N. R. Narayana Murthy (b. 1946)
From 100 Great Business Leaders (2013)
In the late 1960s, Nagavara Ramarao Narayana Murthy was studying for a master’s degree in control theory at the Indian Institute of Technology, Kanpur, when he heard a visiting U.S. professor talking to students over breakfast about the latest developments in computer science, and in particular about how these would change people’s lives. ‘I was hooked,’ Murthy said, some 40 years later in a pre-commencement lecture to students at New York University’s Stern School of Business. ‘I went straight from breakfast to the library, read four or five papers he had suggested, and left the library determined to study computer science.’
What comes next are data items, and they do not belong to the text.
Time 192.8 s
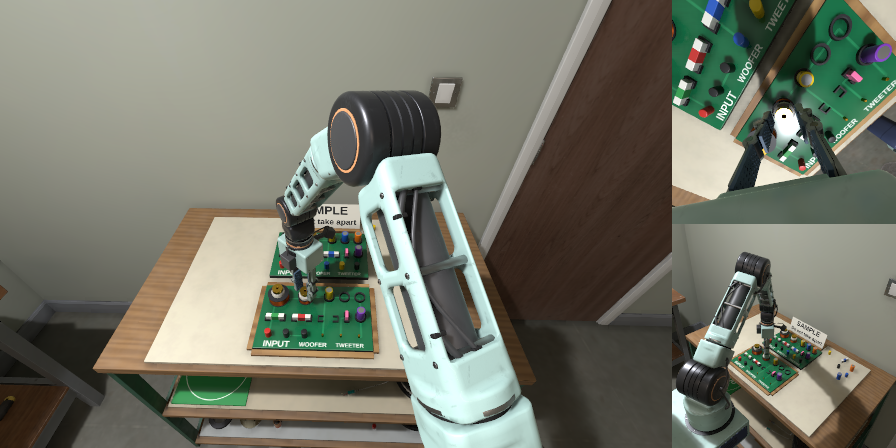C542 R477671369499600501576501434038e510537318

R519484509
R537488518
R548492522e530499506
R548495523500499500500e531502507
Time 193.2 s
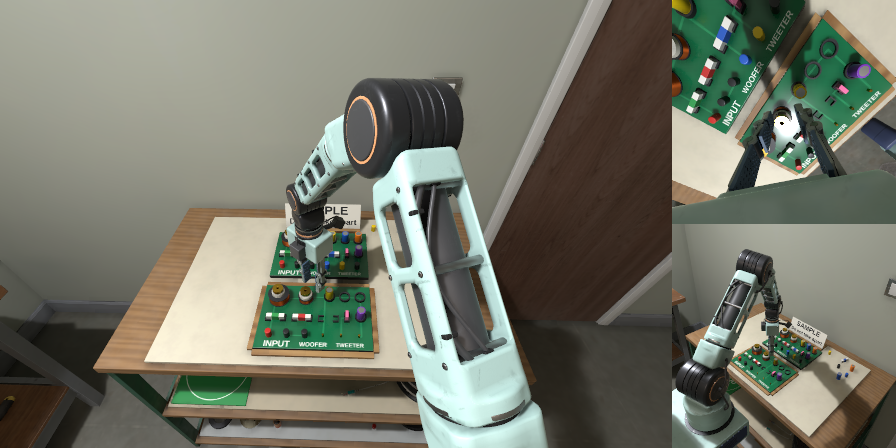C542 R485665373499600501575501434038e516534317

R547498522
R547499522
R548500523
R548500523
In 1981, Murthy and six other computer engineers founded Infosys with 10,000 rupees between them (about $200 at today’s exchange rate) and built the company into a global leader in computer technology services and business consulting.
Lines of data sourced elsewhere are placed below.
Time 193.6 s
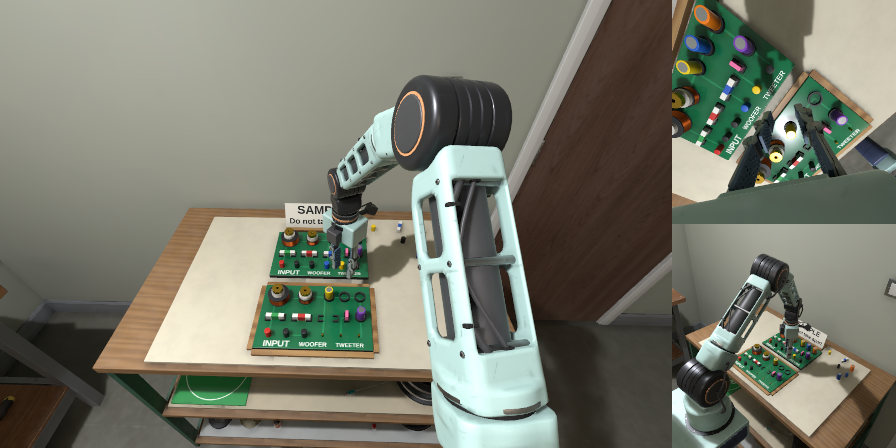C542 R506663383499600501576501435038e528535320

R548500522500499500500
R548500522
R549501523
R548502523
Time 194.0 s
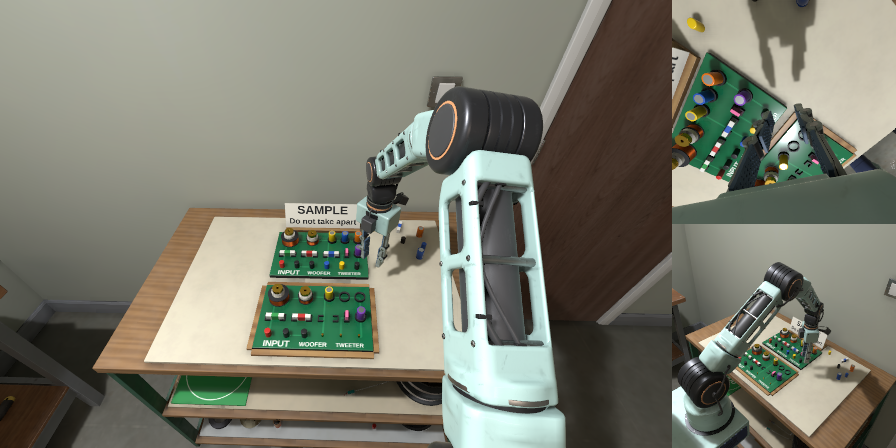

Murthy has remained a firm believer in the opportunities created by chance events. His advice to the students at Stern was that ‘the future will be shaped by several turning points with great learning opportunities.’
After his master’s degree, Murthy went to work as a systems engineer for the Indian Institute of Management, Ahmadabad. ‘We used to work 20 hours a day; go home at 3 a.m. sometimes and be back at 7 a.m.,’ he told India Seminar in 1999. ‘There was so much opportunity to learn … I learnt what it is to be an engineer. It isn’t theory but application of the theory to solve problems and make a difference to society.’
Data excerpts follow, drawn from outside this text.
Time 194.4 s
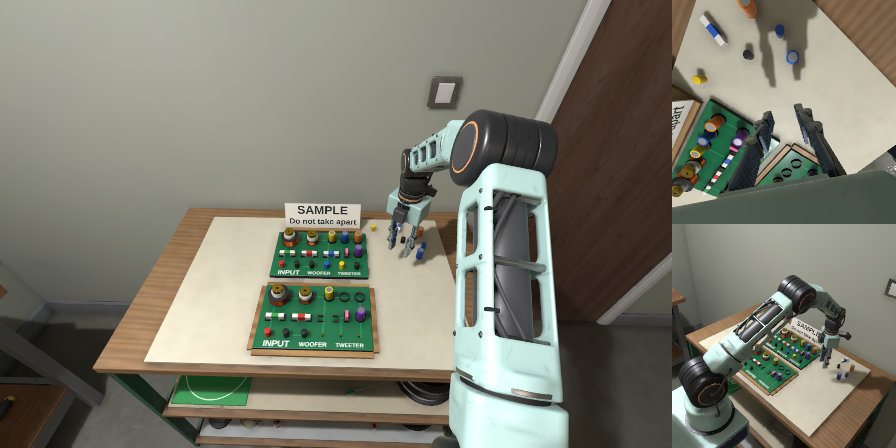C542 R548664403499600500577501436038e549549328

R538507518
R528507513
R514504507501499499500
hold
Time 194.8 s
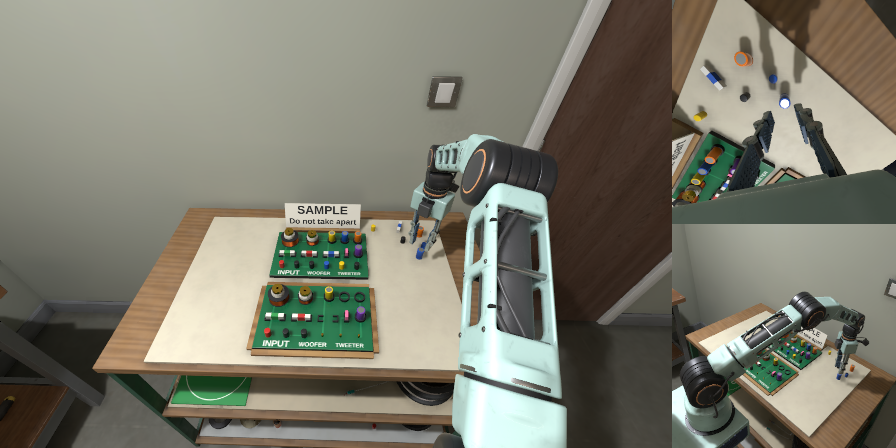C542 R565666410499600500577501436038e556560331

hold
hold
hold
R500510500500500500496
Murthy launched Infosys in 1981 with six other engineers. The team had worked with the New-York based Data-Basics Corporation company at Patni Computer Systems, and Data-Basics now wanted their own India-based software team, but were persuaded that Infosys could take on the task.
Infosys was a pioneer of the Global Delivery Model, which argues that work should be done wherever on the planet the best talent is available at the most competitive price with the lowest acceptable risk. Murthy set his sights on the global market, but establishing the company was difficult. There was a waiting list for computers – the company used time-share for its first few years and its first computer was not installed until 1984; it took a year just to get a phone line installed, because businesses were not given priority. Finance was only secured when Murthy happened to share a plane with an official from the state Industrial Investment and Development Corporation and opened the door for a proposal. In 1987, Infosys opened its first overseas office in Boston.
In 1990, the partners received an offer of $1 million to sell the company. His colleagues were tempted, but Murthy reminded them of the challenges and difficulties that they had faced so far. ‘If they were all bent upon selling the company,’ Murthy told Asiamoney magazine in a 2006 interview, ‘I would buy out all my colleagues, though I did not have a cent in my pocket.’ Murthy’s demonstration of faith changed his partners’ minds. In 1993, Infosys launched on the Indian stock exchange.
There was another pivotal moment when a major client set up a competitive pitch and drove fees down to a level where Murthy did not believe they could continue to deliver adequate levels of staff training and client service. ‘I communicated clearly to the customer that we could not accept their terms, since it could well lead us to letting them down later. But I promised a smooth, professional transition to a vendor of the customer’s choice.’ The client represented 25 per cent of the company’s revenue. Standing firm on its business model was ‘a turning point,’ said Murthy. He put in place a de-risk strategy to ensure that Infosys would never again be over-dependent on one client, country or technology.
In 1999, a listing on the U.S. electronic NASDAQ exchange delivered capital to drive rapid growth – Infosys has 67 offices around the world, including 18 in the U.S. The company has also earned a reputation for the integrity and transparency in business dealings that Murthy championed throughout his 21 years as CEO.